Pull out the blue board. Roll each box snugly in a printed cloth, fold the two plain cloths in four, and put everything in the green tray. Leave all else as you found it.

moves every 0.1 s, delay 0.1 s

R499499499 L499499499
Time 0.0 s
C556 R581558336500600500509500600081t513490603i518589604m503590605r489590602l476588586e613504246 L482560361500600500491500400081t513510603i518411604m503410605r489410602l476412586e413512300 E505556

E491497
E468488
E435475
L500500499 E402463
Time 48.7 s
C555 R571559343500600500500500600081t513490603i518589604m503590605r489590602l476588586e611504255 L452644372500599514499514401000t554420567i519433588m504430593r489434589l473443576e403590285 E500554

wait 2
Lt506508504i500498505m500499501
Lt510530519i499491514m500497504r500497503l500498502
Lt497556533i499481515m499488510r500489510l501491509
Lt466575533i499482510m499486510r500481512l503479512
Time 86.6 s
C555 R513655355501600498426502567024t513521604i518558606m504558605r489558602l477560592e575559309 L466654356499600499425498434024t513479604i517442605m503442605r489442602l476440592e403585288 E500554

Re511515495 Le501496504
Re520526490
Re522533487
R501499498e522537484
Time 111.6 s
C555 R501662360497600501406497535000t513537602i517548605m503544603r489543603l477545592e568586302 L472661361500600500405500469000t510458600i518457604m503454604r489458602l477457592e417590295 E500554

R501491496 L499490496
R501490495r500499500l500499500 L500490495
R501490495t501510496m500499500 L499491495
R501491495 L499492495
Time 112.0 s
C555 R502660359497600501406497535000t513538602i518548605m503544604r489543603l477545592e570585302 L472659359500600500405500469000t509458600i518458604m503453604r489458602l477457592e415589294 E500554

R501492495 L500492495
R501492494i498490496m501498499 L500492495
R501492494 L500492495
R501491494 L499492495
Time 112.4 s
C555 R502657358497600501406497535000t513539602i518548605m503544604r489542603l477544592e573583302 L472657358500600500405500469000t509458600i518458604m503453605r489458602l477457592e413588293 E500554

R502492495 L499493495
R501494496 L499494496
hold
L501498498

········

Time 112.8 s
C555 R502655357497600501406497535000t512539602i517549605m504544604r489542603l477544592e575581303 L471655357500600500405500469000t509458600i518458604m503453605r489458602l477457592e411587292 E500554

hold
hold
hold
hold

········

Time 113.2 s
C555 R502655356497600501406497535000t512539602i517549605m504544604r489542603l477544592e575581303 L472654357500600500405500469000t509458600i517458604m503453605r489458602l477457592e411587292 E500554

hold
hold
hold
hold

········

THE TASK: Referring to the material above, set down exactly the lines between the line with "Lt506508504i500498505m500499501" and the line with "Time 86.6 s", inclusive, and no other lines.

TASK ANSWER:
Lt506508504i500498505m500499501
Lt510530519i499491514m500497504r500497503l500498502
Lt497556533i499481515m499488510r500489510l501491509
Lt466575533i499482510m499486510r500481512l503479512
Time 86.6 s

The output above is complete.